The Ramsar Convention defines ‘waterfowl’ as species of birds that are “ecologically dependent upon wetlands” and has defined “waterbird” as being synonymous with “waterfowl” for the purposes of the application of the Convention. However, in the second edition of Waterfowl Population Estimates, ‘waterfowl’ were defined more precisely as all species of the families Gaviidae, Podicipedidae, Pelecanidae, Phalacrocoracidae, Anhingidae, Ardeidae, Balaenicipitidae, Scopidae, Ciconiidae, Threskiornithidae, Phoenicopteridae, Anhimidae, Anatidae, Pedionomidae, Gruidae, Aramidae, Rallidae, Heliornithidae, Eurypygidae, Jacanidae, Rostratulidae, Dromadidae, Haematopodidae, Ibidorhynchidae, Recurvirostridae, Burhinidae, Glareolidae, Charadriidae, Scolopacidae, Thinocoridae, Laridae, Sternidae and Rynchopidae. Only a minority of wetland bird populations are excluded by this approach. Conversely, the inclusion of whole families resulted in the waterfowl list containing a few non-wetland species such as some seabirds and stone curlews. These rather minor anomalies were thought to be outweighed by the convenience of a whole-taxon approach to the definition of ‘waterfowl’ and, in particular, considering the complications that would arise from applying the definition rigidly to every species.

Red-breasted Merganser Red-breasted Merganser, by John Anderson

The 3rd, 4th and 5th editions of Waterbird Population Estimates considers the same families of birds as were covered in the earlier editions. However, the term ‘waterbird’ implies a broader meaning than the strict definition of ‘waterfowl’ given in the second edition, and more in keeping with the Ramsar definition of ‘waterfowl’, i.e. birds that are ecologically dependent on wetlands. Many participants in the International Waterbird Census, coordinated by Wetlands International, already submit counts of wetland birds additional to the families listed above, and it has been proposed that future editions of Waterbird Population Estimates should include population estimates for these, wherever possible.

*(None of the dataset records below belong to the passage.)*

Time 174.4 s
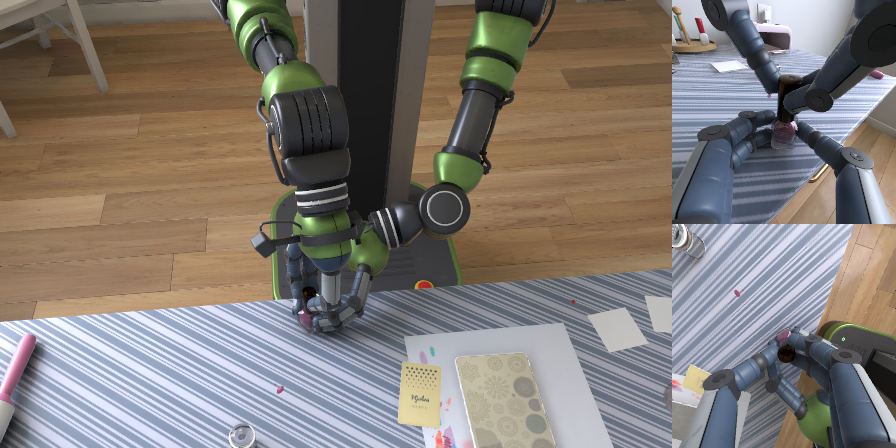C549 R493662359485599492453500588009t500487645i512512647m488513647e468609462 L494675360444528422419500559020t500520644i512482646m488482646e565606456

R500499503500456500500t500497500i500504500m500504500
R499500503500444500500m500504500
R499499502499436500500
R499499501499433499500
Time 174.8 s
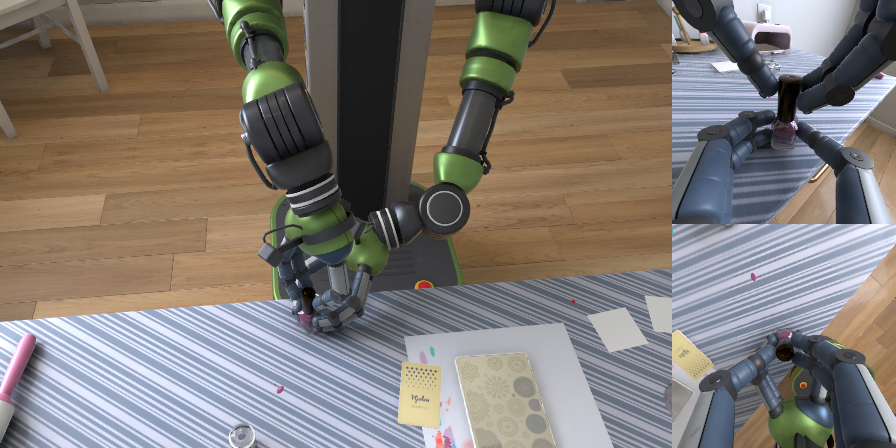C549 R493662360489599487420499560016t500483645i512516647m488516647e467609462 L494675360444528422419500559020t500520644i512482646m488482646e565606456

One of the most logical expansions would be to include additional families of birds traditionally regarded as seabirds. Many of the species of ‘waterbirds’ currently included in Waterbird Population Estimates series are strictly marine species that would equally merit the name ‘seabird’, notably many species of cormorants (Phalacrocoracidae), gulls (Laridae) and terns (Sternidae), while many of the ‘seabirds’, currently excluded, might equally be termed ‘waterbirds’, as they make extensive use of shallow, inshore waters. Of the seabird groups, perhaps only the four families of Procellariiformes (Diomedeidae, Procellariidae, Hydrobatidae and Pelecanoididae) do not include any species that can be regarded as waterbirds. A majority of species in these families are exclusively pelagic away from the breeding sites, rarely straying into inshore waters except when storm driven. At least some of the species in the other ‘seabird’ families (Spheniscidae, Phaethontidae, Sulidae, Fregatidae, Stercorariidae and Alcidae) make use of shallow, inshore waters, and could therefore be considered ‘waterbirds’ appropriate for inclusion in Waterbird Population Estimates. It has therefore been proposed that, for the sake of consistency, future editions of Waterbird Population Estimates should include at least these groups of seabirds. A proposal was also made in the 4th edition of the AEWA Conservation Status Review to include migratory seabird populations, and these populations have since been included in subsequent publications of the CSR.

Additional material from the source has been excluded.